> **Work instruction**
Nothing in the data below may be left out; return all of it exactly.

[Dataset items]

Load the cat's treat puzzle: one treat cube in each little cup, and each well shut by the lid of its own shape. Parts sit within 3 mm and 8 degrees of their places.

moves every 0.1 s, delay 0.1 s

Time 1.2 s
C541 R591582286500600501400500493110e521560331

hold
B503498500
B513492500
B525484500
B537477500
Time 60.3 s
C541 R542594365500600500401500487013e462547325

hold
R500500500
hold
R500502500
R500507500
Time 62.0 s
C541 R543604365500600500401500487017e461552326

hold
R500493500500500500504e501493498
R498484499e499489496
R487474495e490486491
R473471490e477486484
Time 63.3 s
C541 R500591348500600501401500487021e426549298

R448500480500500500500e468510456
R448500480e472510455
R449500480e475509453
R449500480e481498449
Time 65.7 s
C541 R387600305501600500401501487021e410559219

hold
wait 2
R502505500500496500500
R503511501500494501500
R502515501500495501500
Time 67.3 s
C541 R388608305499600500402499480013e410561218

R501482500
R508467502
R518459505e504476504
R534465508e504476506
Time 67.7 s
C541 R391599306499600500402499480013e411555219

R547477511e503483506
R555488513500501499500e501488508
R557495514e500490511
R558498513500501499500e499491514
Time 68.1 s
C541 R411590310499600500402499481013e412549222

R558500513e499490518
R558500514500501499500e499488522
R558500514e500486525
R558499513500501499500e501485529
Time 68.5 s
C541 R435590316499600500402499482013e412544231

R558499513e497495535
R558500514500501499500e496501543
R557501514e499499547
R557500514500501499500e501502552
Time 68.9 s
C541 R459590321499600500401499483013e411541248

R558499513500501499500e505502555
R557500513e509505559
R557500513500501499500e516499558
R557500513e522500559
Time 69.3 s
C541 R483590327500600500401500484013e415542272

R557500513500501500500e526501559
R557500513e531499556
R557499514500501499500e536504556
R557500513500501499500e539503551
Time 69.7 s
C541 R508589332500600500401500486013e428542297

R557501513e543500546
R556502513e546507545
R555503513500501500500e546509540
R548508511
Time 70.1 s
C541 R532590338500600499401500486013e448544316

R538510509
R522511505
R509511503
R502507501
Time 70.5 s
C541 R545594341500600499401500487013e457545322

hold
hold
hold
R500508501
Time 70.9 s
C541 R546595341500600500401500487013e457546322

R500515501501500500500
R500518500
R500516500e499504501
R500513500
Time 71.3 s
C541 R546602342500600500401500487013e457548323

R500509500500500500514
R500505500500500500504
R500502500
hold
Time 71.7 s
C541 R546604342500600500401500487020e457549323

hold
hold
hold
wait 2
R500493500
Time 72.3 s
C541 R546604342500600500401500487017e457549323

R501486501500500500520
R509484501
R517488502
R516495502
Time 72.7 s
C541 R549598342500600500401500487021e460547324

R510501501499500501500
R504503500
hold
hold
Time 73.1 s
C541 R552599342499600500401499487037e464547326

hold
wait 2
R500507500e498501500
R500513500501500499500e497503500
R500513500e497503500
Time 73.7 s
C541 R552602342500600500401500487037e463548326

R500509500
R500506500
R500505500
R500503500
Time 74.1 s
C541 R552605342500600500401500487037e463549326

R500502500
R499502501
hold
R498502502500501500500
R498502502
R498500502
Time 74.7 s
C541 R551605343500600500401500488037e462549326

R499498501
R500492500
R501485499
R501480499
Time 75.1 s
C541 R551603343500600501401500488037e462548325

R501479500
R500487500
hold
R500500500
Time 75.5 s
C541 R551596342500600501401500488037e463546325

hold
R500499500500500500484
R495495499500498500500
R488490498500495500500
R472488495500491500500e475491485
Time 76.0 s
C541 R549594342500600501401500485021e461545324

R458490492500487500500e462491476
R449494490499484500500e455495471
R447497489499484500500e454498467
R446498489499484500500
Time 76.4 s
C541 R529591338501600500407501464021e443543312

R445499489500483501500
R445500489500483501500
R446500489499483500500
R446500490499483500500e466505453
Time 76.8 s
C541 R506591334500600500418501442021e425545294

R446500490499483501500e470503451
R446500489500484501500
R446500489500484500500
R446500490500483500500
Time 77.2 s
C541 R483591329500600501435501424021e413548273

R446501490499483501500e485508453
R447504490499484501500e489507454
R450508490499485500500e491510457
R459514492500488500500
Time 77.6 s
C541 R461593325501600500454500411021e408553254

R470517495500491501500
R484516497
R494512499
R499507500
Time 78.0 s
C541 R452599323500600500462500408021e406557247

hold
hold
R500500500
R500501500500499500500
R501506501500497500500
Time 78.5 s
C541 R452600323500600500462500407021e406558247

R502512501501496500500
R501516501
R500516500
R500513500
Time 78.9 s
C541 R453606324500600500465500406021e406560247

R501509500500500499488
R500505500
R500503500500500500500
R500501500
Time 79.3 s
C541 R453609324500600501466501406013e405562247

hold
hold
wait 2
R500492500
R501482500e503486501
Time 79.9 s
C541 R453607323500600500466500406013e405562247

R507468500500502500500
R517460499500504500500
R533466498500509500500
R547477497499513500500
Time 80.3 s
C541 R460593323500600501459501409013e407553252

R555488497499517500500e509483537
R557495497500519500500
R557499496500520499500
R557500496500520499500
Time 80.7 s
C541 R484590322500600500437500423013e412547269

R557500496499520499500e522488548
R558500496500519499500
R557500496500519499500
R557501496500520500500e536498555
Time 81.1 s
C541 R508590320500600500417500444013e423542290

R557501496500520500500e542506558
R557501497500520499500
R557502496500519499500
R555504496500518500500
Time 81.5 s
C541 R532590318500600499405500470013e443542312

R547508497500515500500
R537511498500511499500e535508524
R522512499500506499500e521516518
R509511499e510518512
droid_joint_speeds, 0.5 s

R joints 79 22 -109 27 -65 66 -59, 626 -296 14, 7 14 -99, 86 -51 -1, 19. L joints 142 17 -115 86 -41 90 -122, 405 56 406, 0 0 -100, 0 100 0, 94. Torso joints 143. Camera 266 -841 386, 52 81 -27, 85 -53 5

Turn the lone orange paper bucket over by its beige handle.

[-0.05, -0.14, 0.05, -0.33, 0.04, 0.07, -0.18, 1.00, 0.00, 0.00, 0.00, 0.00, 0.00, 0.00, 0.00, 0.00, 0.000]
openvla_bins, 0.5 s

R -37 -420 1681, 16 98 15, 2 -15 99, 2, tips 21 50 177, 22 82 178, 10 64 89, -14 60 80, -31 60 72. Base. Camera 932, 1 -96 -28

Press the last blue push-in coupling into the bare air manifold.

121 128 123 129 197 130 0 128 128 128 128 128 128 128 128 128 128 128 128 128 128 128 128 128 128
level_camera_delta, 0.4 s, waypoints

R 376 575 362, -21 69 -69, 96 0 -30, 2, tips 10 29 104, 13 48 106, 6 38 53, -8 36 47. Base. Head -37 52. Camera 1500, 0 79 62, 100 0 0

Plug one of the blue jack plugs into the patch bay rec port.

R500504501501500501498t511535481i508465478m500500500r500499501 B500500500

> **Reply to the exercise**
Load the cat's treat puzzle: one treat cube in each little cup, and each well shut by the lid of its own shape. Parts sit within 3 mm and 8 degrees of their places.

moves every 0.1 s, delay 0.1 s

Time 1.2 s
C541 R591582286500600501400500493110e521560331

hold
B503498500
B513492500
B525484500
B537477500
Time 60.3 s
C541 R542594365500600500401500487013e462547325

hold
R500500500
hold
R500502500
R500507500
Time 62.0 s
C541 R543604365500600500401500487017e461552326

hold
R500493500500500500504e501493498
R498484499e499489496
R487474495e490486491
R473471490e477486484
Time 63.3 s
C541 R500591348500600501401500487021e426549298

R448500480500500500500e468510456
R448500480e472510455
R449500480e475509453
R449500480e481498449
Time 65.7 s
C541 R387600305501600500401501487021e410559219

hold
wait 2
R502505500500496500500
R503511501500494501500
R502515501500495501500
Time 67.3 s
C541 R388608305499600500402499480013e410561218

R501482500
R508467502
R518459505e504476504
R534465508e504476506
Time 67.7 s
C541 R391599306499600500402499480013e411555219

R547477511e503483506
R555488513500501499500e501488508
R557495514e500490511
R558498513500501499500e499491514
Time 68.1 s
C541 R411590310499600500402499481013e412549222

R558500513e499490518
R558500514500501499500e499488522
R558500514e500486525
R558499513500501499500e501485529
Time 68.5 s
C541 R435590316499600500402499482013e412544231

R558499513e497495535
R558500514500501499500e496501543
R557501514e499499547
R557500514500501499500e501502552
Time 68.9 s
C541 R459590321499600500401499483013e411541248

R558499513500501499500e505502555
R557500513e509505559
R557500513500501499500e516499558
R557500513e522500559
Time 69.3 s
C541 R483590327500600500401500484013e415542272

R557500513500501500500e526501559
R557500513e531499556
R557499514500501499500e536504556
R557500513500501499500e539503551
Time 69.7 s
C541 R508589332500600500401500486013e428542297

R557501513e543500546
R556502513e546507545
R555503513500501500500e546509540
R548508511
Time 70.1 s
C541 R532590338500600499401500486013e448544316

R538510509
R522511505
R509511503
R502507501
Time 70.5 s
C541 R545594341500600499401500487013e457545322

hold
hold
hold
R500508501
Time 70.9 s
C541 R546595341500600500401500487013e457546322

R500515501501500500500
R500518500
R500516500e499504501
R500513500
Time 71.3 s
C541 R546602342500600500401500487013e457548323

R500509500500500500514
R500505500500500500504
R500502500
hold
Time 71.7 s
C541 R546604342500600500401500487020e457549323

hold
hold
hold
wait 2
R500493500
Time 72.3 s
C541 R546604342500600500401500487017e457549323

R501486501500500500520
R509484501
R517488502
R516495502
Time 72.7 s
C541 R549598342500600500401500487021e460547324

R510501501499500501500
R504503500
hold
hold
Time 73.1 s
C541 R552599342499600500401499487037e464547326

hold
wait 2
R500507500e498501500
R500513500501500499500e497503500
R500513500e497503500
Time 73.7 s
C541 R552602342500600500401500487037e463548326

R500509500
R500506500
R500505500
R500503500
Time 74.1 s
C541 R552605342500600500401500487037e463549326

R500502500
R499502501
hold
R498502502500501500500
R498502502
R498500502
Time 74.7 s
C541 R551605343500600500401500488037e462549326

R499498501
R500492500
R501485499
R501480499
Time 75.1 s
C541 R551603343500600501401500488037e462548325

R501479500
R500487500
hold
R500500500
Time 75.5 s
C541 R551596342500600501401500488037e463546325

hold
R500499500500500500484
R495495499500498500500
R488490498500495500500
R472488495500491500500e475491485
Time 76.0 s
C541 R549594342500600501401500485021e461545324

R458490492500487500500e462491476
R449494490499484500500e455495471
R447497489499484500500e454498467
R446498489499484500500
Time 76.4 s
C541 R529591338501600500407501464021e443543312

R445499489500483501500
R445500489500483501500
R446500489499483500500
R446500490499483500500e466505453
Time 76.8 s
C541 R506591334500600500418501442021e425545294

R446500490499483501500e470503451
R446500489500484501500
R446500489500484500500
R446500490500483500500
Time 77.2 s
C541 R483591329500600501435501424021e413548273

R446501490499483501500e485508453
R447504490499484501500e489507454
R450508490499485500500e491510457
R459514492500488500500
Time 77.6 s
C541 R461593325501600500454500411021e408553254

R470517495500491501500
R484516497
R494512499
R499507500
Time 78.0 s
C541 R452599323500600500462500408021e406557247

hold
hold
R500500500
R500501500500499500500
R501506501500497500500
Time 78.5 s
C541 R452600323500600500462500407021e406558247

R502512501501496500500
R501516501
R500516500
R500513500
Time 78.9 s
C541 R453606324500600500465500406021e406560247

R501509500500500499488
R500505500
R500503500500500500500
R500501500
Time 79.3 s
C541 R453609324500600501466501406013e405562247

hold
hold
wait 2
R500492500
R501482500e503486501
Time 79.9 s
C541 R453607323500600500466500406013e405562247

R507468500500502500500
R517460499500504500500
R533466498500509500500
R547477497499513500500
Time 80.3 s
C541 R460593323500600501459501409013e407553252

R555488497499517500500e509483537
R557495497500519500500
R557499496500520499500
R557500496500520499500
Time 80.7 s
C541 R484590322500600500437500423013e412547269

R557500496499520499500e522488548
R558500496500519499500
R557500496500519499500
R557501496500520500500e536498555
Time 81.1 s
C541 R508590320500600500417500444013e423542290

R557501496500520500500e542506558
R557501497500520499500
R557502496500519499500
R555504496500518500500
Time 81.5 s
C541 R532590318500600499405500470013e443542312

R547508497500515500500
R537511498500511499500e535508524
R522512499500506499500e521516518
R509511499e510518512
droid_joint_speeds, 0.5 s

R joints 79 22 -109 27 -65 66 -59, 626 -296 14, 7 14 -99, 86 -51 -1, 19. L joints 142 17 -115 86 -41 90 -122, 405 56 406, 0 0 -100, 0 100 0, 94. Torso joints 143. Camera 266 -841 386, 52 81 -27, 85 -53 5

Turn the lone orange paper bucket over by its beige handle.

[-0.05, -0.14, 0.05, -0.33, 0.04, 0.07, -0.18, 1.00, 0.00, 0.00, 0.00, 0.00, 0.00, 0.00, 0.00, 0.00, 0.000]
openvla_bins, 0.5 s

R -37 -420 1681, 16 98 15, 2 -15 99, 2, tips 21 50 177, 22 82 178, 10 64 89, -14 60 80, -31 60 72. Base. Camera 932, 1 -96 -28

Press the last blue push-in coupling into the bare air manifold.

121 128 123 129 197 130 0 128 128 128 128 128 128 128 128 128 128 128 128 128 128 128 128 128 128
level_camera_delta, 0.4 s, waypoints

R 376 575 362, -21 69 -69, 96 0 -30, 2, tips 10 29 104, 13 48 106, 6 38 53, -8 36 47. Base. Head -37 52. Camera 1500, 0 79 62, 100 0 0

Plug one of the blue jack plugs into the patch bay rec port.

R500504501501500501498t511535481i508465478m500500500r500499501 B500500500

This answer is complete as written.